Code construction

From 22113
Jump to navigation Jump to search

Learning how to construct good code is a main goal of the course. An important tool to facilitate this is peer evaluation. It is beneficial for you both to evaluate others, seeing other ways of solving the same problem - and to get feedback from other people on your own work. When evaluating you should check the teachers solutions to have some kind of reference apart from your own.
Tip: If you want your peer to pay specific attention to something when evaluating, please write a comment about it at the top of your hand-in.

Good code and peer evaluation

This is a walk-through of the several aspects of how any programs in any language should be made, but with a small focus on Python. You can use this page as a reference for how your own programs should be, and as a base for your peer evaluation.

Comments

Comments in code have no influence on the actual running of the program, but they are an important visual help. It can make the understanding of the code easier (or harder) in several ways, both for the author of the program, but also for a causal reader, who must understand/maintain the code. Comments must not be underestimated in their importance for making the code easier to understand. Both the reading and writing of the comments enhance this understanding. Thus it is a good idea to write the comment first as that focuses your mind on what you have to do.

Placement

As a surface requirement, the placement of the comment is critical. Comments can disturb the reading of the code by making it difficult to distinguish between code and comments, usually by being placed in non-systematic ways. Good placement of comments enhance readability of the code, simply by "looking nice" (actual reading not required), and by separating different elements/parts of the program from each other. The general rule is that the comment is placed just above and at the same indention level as the statement(s) that must be explained. Otherwise it can be placed on the same line as the statement to be explained but clearly separated from it. All comments like that must be indented at the same level.

Content

The content of the comments must describe what is going on in this part of the code. Irrelevant, misleading or directly wrong content is harmful for understanding and hence maintenance. The content must be easy to read and understand. The content can be a headline for trivial code, or more throughout explanation for intricate parts.

Amount

The amount of comments is also of importance.

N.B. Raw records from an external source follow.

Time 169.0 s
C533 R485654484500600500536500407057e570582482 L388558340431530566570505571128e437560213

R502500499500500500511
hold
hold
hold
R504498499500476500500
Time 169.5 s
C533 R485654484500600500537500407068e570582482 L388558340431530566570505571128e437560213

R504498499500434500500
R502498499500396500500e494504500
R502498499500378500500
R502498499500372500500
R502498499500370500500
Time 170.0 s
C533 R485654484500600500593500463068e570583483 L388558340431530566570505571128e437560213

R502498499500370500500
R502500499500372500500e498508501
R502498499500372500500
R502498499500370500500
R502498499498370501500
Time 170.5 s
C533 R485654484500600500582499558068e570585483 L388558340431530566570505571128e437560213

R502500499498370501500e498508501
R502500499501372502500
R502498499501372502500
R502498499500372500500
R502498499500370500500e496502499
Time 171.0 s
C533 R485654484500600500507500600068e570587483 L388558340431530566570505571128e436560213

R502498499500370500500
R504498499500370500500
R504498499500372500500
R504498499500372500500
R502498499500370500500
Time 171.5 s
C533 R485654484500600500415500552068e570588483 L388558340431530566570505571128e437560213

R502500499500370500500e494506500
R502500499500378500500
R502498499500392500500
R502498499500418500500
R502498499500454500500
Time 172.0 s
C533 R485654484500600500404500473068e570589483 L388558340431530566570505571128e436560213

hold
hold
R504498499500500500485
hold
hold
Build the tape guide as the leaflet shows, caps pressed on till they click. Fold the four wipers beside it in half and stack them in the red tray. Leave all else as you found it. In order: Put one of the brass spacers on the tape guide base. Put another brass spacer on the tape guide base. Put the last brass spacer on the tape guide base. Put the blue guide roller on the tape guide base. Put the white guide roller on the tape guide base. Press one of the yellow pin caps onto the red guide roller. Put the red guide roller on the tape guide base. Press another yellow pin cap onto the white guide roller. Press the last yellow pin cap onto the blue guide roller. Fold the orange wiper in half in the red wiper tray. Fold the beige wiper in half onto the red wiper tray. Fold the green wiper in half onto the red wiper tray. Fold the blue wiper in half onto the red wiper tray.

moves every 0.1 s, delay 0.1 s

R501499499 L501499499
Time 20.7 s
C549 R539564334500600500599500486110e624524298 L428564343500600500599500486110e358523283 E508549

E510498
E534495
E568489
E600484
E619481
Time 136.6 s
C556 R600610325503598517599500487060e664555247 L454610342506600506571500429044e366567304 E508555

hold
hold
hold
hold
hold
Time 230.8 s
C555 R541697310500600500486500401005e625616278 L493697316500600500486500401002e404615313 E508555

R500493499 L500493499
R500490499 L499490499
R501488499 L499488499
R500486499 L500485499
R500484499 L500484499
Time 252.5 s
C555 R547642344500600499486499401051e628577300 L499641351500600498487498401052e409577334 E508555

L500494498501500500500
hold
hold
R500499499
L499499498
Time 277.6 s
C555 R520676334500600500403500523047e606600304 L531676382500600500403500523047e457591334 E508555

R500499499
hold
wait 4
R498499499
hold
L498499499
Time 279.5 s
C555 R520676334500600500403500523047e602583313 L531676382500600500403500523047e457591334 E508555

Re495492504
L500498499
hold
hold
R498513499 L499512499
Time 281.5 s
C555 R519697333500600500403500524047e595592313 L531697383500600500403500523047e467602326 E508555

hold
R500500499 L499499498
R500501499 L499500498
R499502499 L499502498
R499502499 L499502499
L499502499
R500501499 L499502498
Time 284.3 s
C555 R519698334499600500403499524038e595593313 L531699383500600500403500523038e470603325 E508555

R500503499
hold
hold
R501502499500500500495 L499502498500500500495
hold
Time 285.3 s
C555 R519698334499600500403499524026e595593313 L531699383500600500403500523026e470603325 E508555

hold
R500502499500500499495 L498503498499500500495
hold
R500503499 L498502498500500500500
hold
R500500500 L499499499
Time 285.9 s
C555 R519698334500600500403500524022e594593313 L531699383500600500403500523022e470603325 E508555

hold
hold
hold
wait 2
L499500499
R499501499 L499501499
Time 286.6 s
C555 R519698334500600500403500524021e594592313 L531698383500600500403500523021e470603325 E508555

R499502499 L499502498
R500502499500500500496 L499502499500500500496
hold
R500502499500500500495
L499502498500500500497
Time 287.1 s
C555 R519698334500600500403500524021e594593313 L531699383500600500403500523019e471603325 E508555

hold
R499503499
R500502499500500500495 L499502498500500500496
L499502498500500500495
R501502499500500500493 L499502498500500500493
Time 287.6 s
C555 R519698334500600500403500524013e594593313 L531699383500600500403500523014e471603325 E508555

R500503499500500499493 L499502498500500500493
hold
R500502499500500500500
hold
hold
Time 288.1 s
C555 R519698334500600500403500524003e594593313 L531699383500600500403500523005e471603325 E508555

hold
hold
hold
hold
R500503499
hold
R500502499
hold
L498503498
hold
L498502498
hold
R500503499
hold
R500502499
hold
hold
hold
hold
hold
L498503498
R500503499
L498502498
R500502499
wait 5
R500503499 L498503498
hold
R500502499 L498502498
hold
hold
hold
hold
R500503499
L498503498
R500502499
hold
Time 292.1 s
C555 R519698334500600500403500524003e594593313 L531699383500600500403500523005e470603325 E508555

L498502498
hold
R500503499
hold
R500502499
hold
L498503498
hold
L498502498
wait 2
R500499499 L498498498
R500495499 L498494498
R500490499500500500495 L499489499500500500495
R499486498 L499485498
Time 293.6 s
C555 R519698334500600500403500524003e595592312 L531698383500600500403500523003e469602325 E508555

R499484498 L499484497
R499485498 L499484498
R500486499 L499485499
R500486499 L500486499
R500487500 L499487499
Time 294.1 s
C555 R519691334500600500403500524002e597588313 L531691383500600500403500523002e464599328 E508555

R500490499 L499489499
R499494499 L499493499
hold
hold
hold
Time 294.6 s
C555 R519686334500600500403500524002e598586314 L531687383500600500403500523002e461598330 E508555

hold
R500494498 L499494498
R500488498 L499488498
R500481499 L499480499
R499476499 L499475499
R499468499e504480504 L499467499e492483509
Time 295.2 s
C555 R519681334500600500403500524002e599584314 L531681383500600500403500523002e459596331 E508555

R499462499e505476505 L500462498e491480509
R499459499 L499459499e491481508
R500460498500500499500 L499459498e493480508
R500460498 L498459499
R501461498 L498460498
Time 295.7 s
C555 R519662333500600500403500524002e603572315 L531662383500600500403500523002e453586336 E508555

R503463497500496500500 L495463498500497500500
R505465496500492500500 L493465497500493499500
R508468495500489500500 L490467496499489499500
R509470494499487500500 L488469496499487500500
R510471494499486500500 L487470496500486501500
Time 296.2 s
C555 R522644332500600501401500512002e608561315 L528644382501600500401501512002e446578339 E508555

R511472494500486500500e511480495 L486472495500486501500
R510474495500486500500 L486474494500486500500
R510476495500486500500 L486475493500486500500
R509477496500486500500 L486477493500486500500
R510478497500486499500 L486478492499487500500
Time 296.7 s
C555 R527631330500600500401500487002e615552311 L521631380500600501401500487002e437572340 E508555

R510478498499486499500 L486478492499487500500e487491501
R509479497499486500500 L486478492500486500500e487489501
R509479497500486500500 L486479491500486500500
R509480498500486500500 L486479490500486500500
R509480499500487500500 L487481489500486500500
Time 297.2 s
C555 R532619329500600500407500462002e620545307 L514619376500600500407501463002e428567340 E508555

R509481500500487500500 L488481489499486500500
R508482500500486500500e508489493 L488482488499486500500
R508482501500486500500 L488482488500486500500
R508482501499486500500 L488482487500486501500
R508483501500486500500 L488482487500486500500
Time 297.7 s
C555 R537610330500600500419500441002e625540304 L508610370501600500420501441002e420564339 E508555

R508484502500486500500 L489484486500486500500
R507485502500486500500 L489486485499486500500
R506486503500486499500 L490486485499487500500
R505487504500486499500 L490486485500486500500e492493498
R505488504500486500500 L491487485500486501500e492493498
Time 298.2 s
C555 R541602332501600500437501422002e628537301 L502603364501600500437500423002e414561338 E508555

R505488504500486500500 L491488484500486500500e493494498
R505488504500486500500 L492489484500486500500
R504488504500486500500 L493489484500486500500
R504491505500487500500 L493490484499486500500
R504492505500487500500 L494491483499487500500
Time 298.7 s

Filling the code with comments about every little detail is not beneficial, but neither are too few comments, so the reader has to guess at what is going on. The "right" amount of comments is usually very personal, but a good rule of thumb is that comments make up 10% to 25% of the text in the program.

Spacing

The code should appear segmented - separated by empty lines. This helps readability and clarity, as one can concentrate on reading and understanding one segment at a time. Making code is stringing a lot of ideas together in a step-wise fashion, and by judiciously placing empty lines these steps/segments can become apparent. Comments are also part of the spacing. Improper spacing is if the code looks "cramped" or has lots of empty space.

Naming

Any program will contain variables and other objects of generic nature. By naming the variables/objects well, the readability of the code will be greatly enhanced and conversely by using nonsensical, misleading or directly wrong names, the reader will be confused - including yourself. Any name must reflect the nature and/or purpose of the variable/object. It is well worth considering a name for a while, as you will use it several times in your code and the way you think about the name will influence the way you use the variable and the meaning you attach to it. Being systematic and consistent in naming is beneficial. It can be achieved in several ways - here is some:

  • DO's
  • Using a specific naming convention - like camelCase
  • Consequently use i and j in trivial for-loops that iterates over numbers
  • Include a word in the variable name that tells something about what it is. E.g. 'List' for a list, 'Pos' for a position, etc.
  • DON'Ts
  • Nonsensical assignment, like age = "Joe"
  • Too long a name is annoying to use/read
  • Too short or abbreviated name can become nonsensical

Code quality

There are many aspects to consider under this heading.

Amount of variables

Code can easily get confusing by using more variables than truly necessary. This is typically seen when you do a lot of copying content from one variable to another, or other situations where the value of one variable carries a subset of the same meaning/value as another. It is bad code and a sign of lack of overview.

Memory usage

Gross misuse of memory is often easily spotted. The classic example is to read an entire file into memory, and then loop through it line by line - just read the file directly line by line. Other easily spotted forms of misuse is when big data structures are copied over to new variables with no or few changes. The changes usually consist of filtering out some lines/elements.

Correct use of data type

In other situations the given problem (the data) is represented in an inappropriate data type. This happens most frequently with the collection types, i.e. a dictionary is used where a list would be better or vice versa.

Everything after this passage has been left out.